De l’espace pour grandir
Madame Jerome-Majewska n’est pas retournée en Haïti depuis qu’elle a quitté le pays lorsqu’elle était enfant. « Après le tremblement de terre de janvier 2010, je voulais retourner et aider », dit-elle. « Toutefois, parce que je ne suis pas docteure en médecine, j’estimais que je n’allais pas être d’une bien grande utilité. » Ses espoirs pour son pays natal reposent sur les gens et leur pays. « Si les Haïtiens trouvent une façon de se gouverner eux-mêmes, de mettre un terme à la déforestation et d’en renverser le processus, je pense qu’ils progresseront dans la bonne direction », dit-elle.
Entretemps, madame Jerome-Majewska continue de se battre pour l’équilibre à Montréal, tout en cherchant à approfondir sa compréhension de la biologie du développement. « J’espère que nos travaux conduiront à des découvertes de pointe sur le développement fœtal et les maladies humaines », précise-t-elle. « Plus important, j’espère continuer d’être stimulée par mes travaux et à partager ma passion pour les sciences avec la prochaine génération. »

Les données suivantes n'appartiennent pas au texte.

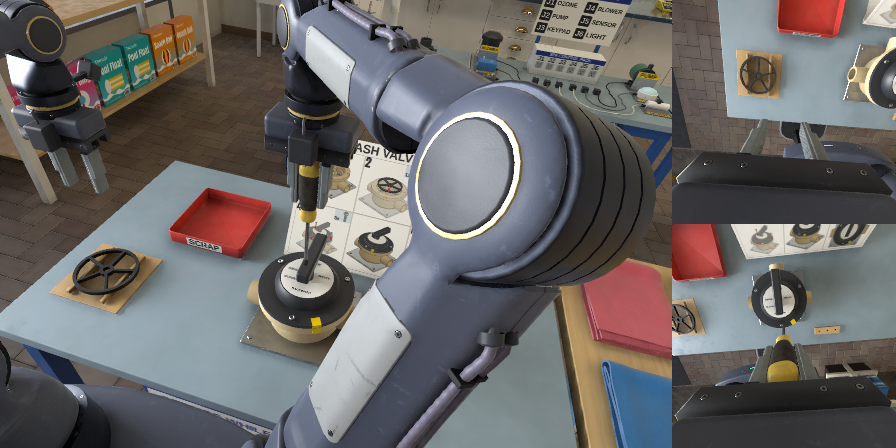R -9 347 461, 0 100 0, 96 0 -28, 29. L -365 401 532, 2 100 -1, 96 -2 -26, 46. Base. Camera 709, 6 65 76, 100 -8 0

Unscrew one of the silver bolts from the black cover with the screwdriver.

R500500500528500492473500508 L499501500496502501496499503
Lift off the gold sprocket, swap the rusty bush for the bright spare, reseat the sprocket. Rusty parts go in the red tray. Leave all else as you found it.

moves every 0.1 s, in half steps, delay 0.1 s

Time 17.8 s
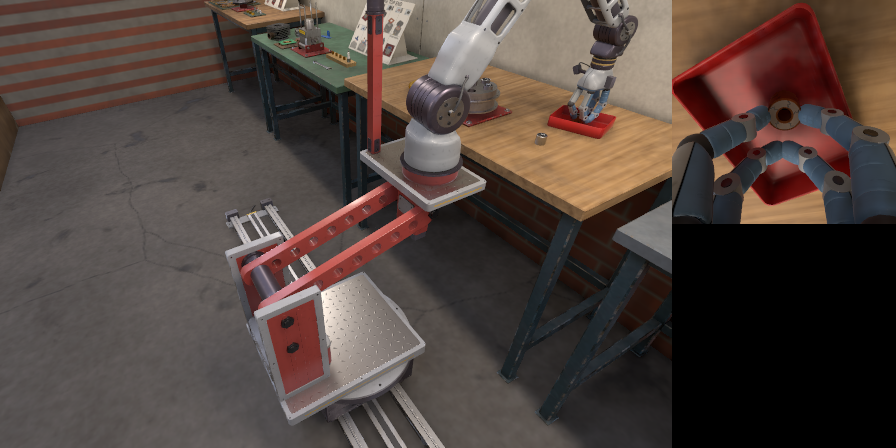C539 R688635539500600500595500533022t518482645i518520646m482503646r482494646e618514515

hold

Le sujet de la diversité est un lent processus, d’après madame Jérome-Majewska. « Ce serait agréable de voir plus de minorités visibles lorsque je participe à des réunions », signale madame Jerome-Majewska, « mais je pense que nous allons dans la bonne direction ». Elle espère qu’un moment de commémoration comme le Mois de l’histoire des Noirs devienne une occasion pour les gens de réfléchir sur la progression de la société en termes d’égalité raciale, et sur l’ampleur de la tâche à accomplir pour atteindre le bon équilibre.